I hope Your Excellency will excuse the asperity of my expressions, which my respect for you would induce me to suppress, did I not owe it to my sensibility, wounded by the most barbarous attack upon my reputation and principles, to speak without reserve. I flatter myself, You Sir, are too well acquainted with my way of thinking to entertain the least doubt of my innocence; and I beg leave to assure you, that nothing will give me greater pleasure than to have the matter properly investigated. I am only apprehensive that the Doctor will so manage it as that it will be found inexpedient to bring it to a public discussion, and that the knowledge of circumstances will be confined to a few to be handed about as may best suit his purposes, to the prejudice of my character.
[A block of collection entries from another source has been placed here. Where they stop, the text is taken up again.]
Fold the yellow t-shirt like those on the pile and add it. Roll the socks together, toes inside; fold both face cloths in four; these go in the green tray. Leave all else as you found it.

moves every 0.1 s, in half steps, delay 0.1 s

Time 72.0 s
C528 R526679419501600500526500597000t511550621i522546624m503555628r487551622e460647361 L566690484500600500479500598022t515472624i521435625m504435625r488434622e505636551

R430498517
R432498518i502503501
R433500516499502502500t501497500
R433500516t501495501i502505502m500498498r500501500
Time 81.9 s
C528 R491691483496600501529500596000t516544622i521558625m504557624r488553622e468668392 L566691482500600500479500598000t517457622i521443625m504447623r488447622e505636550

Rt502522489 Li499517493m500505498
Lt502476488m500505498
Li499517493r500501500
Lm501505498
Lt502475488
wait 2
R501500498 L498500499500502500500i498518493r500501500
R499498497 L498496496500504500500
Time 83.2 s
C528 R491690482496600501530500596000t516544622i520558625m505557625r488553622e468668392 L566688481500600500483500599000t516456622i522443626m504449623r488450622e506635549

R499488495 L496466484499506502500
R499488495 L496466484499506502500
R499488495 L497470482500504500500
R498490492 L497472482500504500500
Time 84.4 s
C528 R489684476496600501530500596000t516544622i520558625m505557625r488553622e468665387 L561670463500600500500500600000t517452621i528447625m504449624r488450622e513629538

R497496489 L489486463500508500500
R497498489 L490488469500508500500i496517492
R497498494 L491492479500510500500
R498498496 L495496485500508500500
Your Excellency too, I trust, will see the propriety of that delicacy, by which I am withheld from making any formal appeal to public authority in my own justification. ’Tis the business of my accuser to bring me to justice, and by anticipating him, I should not fail to incur the imputation of self-importance.

I have the honor to be   Your Excellency’s   Most Obedient and humble servant

Alex Hamilton

I return Yr. Excelly the papers from Doctor Gordon.3

ALS, Hamilton Papers, Library of Congress.

1At the top of the first page of this letter J. C. Hamilton wrote in pencil: “I have good reasons for not publishing this.” It was, however, published by Lodge (HCLW description begins Henry Cabot Lodge, The Works of Alexander Hamilton (New York, 1904). description ends , IX, 189–91).